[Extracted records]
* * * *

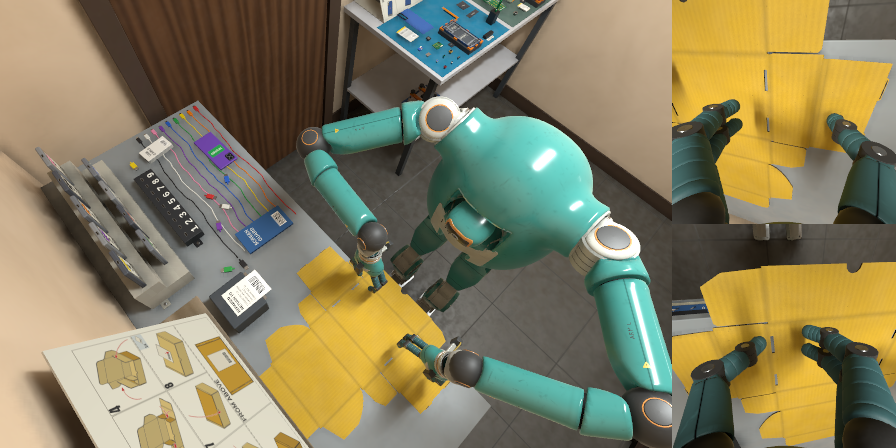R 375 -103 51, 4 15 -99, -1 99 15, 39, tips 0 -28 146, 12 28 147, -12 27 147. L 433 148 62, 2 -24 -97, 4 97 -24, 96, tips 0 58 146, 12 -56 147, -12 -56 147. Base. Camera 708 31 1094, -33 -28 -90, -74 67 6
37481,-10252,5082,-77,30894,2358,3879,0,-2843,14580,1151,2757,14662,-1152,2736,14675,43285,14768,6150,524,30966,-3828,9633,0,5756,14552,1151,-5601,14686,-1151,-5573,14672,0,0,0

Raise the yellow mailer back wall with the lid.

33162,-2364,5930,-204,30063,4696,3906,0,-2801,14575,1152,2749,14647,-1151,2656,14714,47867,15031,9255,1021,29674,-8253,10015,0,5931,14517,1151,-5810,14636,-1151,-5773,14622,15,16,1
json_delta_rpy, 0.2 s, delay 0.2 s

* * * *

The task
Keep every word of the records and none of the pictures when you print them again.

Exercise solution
R 375 -103 51, 4 15 -99, -1 99 15, 39, tips 0 -28 146, 12 28 147, -12 27 147. L 433 148 62, 2 -24 -97, 4 97 -24, 96, tips 0 58 146, 12 -56 147, -12 -56 147. Base. Camera 708 31 1094, -33 -28 -90, -74 67 6
37481,-10252,5082,-77,30894,2358,3879,0,-2843,14580,1151,2757,14662,-1152,2736,14675,43285,14768,6150,524,30966,-3828,9633,0,5756,14552,1151,-5601,14686,-1151,-5573,14672,0,0,0

Raise the yellow mailer back wall with the lid.

33162,-2364,5930,-204,30063,4696,3906,0,-2801,14575,1152,2749,14647,-1151,2656,14714,47867,15031,9255,1021,29674,-8253,10015,0,5931,14517,1151,-5810,14636,-1151,-5773,14622,15,16,1
json_delta_rpy, 0.2 s, delay 0.2 s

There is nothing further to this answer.